Determine the underlying cause of the interleaved similarity pattern observed among latent thought tokens in Parallel Continuous Chain-of-Thought (PCCoT) models—where odd-indexed tokens are more similar to each other and even-indexed tokens are more similar to each other—and ascertain what this pattern implies about interdependencies among latent thought tokens and how it potentially affects the scalability of PCCoT to larger models and its extension to more general and complex tasks.

Background

The paper analyzes similarities between latent thought tokens in PCCoT by computing mean squared error (MSE) across token pairs. In trained models, especially with T = 6 extra iterations (and also when increasing iterations in T = 3 settings), an interleaved pattern emerges: odd-indexed latent thought tokens are more similar to each other and less similar to even-indexed tokens, and vice versa. This pattern does not appear in randomly initialized models and is less clear at T = 12.

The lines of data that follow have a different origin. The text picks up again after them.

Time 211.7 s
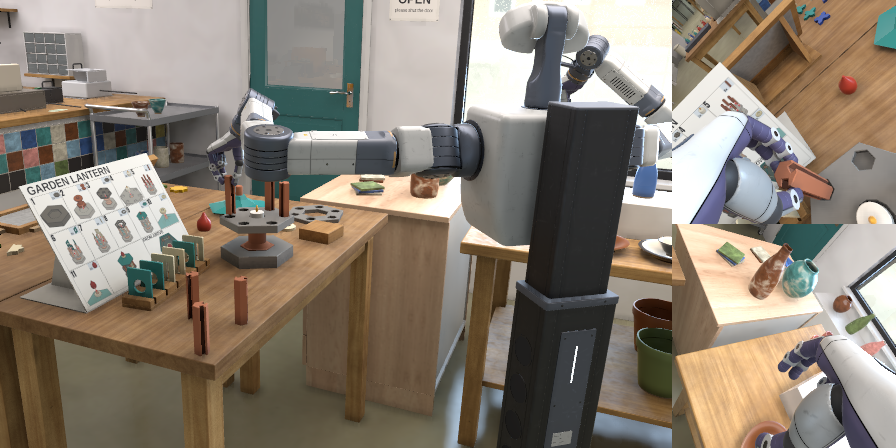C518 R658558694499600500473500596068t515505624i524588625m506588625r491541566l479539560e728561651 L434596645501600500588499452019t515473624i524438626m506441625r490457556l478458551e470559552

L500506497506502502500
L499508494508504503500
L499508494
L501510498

The authors note they have no clear explanation for this phenomenon and explicitly state uncertainty about what it signifies regarding token interdependencies and how it might impact PCCoT’s scalability and applicability to more complex tasks.

References

Up to now, we have not found a clear explanation for this phenomenon. Perhaps this indicates that the latent thought tokens have some interdependencies, but we still do not know what does this mean and how it may potentially affect PCCoT in terms of scaling up and extending to more general and complex tasks.

Parallel Continuous Chain-of-Thought with Jacobi Iteration  (2506.18582 - Wu et al., 23 Jun 2025) in Appendix B.3 (Similarities between Latent Thought Tokens)